Niedziela, choć początkowo deszczowa, nie wystraszyła uczestników wyprzedaży garażowej, organizowanej przez spółkę Rynex na targowisku przy ul. Rembielińskiego. Można było kupić przysłowiowe mydło i powidło, a sprzedawcy zapowiadali, że wrócą za tydzień.
Wyprzedaż garażowa odbyła się 3 lipca po raz pierwszy. Założeniem jest jednak, że co tydzień, w każdą niedzielę będzie można w godzinach od 9 do 15 wystawiać niepotrzebne nam rzeczy, albo kupić przedmioty, wystawiane przez sprzedających.
Na targowisku przy ul. Rembielińskiego już od 8 rano trwało wykładanie różności na stoiskach. Były meble, rowery, rękodzieło z szyszek i malowane szklane butelki, piękna porcelana, pudełka i pudełeczka ozdabiane techniką decoupage, wazy, dzbany czy figurki. – Jesteśmy zadowoleni, było sporo kupujących, na pewno za tydzień również przyjedziemy – powiedział nam pan, który sprzedawał m.in. piękne pudełko na cygara.
W podobnym tonie wypowiadała się właścicielka stoiska „Bazarek na zwierzaki”, gdzie zysk ze sprzedaży przeznaczony był na pomoc dla psów i kotów. – Mieliśmy jechać do Raciąża, ale tutaj hala jest zadaszona, więc deszcz nie przeszkadza – usłyszeliśmy. – I dobrze, bo ludzi sporo, proponowali nawet, że przyniosą za tydzień od siebie rzeczy do sprzedaży, żeby pomóc zwierzętom – dodała płocczanka.

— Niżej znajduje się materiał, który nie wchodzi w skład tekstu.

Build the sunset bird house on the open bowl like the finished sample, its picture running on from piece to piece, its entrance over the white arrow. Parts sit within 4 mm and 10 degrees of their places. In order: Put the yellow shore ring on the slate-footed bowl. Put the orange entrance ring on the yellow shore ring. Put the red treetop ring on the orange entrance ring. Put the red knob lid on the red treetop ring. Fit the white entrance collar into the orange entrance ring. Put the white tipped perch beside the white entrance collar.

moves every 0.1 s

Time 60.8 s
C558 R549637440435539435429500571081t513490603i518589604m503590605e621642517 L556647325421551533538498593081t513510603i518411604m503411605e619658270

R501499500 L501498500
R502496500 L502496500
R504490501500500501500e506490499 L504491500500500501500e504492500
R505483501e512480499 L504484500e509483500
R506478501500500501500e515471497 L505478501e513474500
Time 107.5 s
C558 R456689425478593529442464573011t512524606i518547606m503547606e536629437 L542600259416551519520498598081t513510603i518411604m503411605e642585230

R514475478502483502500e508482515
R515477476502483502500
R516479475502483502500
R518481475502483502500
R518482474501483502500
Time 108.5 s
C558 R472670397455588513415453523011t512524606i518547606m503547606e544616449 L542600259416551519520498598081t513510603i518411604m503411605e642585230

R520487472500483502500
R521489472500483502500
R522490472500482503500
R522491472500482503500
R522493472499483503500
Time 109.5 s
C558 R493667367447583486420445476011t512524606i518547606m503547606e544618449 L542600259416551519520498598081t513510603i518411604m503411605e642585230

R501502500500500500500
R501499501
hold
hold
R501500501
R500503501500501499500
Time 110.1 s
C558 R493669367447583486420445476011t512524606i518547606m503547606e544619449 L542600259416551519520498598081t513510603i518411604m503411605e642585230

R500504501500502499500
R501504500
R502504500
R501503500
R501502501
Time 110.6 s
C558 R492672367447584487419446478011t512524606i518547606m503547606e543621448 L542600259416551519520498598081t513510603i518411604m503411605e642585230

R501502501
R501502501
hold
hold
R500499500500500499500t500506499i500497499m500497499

Sporo osób zainteresowało stoisko z płytami winylowymi. Co ciekawe, nie były to wyłącznie osoby starsze – niemal zabytkowe już czarne krążki wybierało sporo młodych osób. Oferta wszystkich stoisk była bardzo szeroka, pojawili się zarówno nowi sprzedawcy, jak i stali bywalcy targowiska, a także osoby prywatne, które chciały sprzedać zbędne przedmioty.
Kolejna wyprzedaż garażowa już za tydzień, w tych samych godzinach.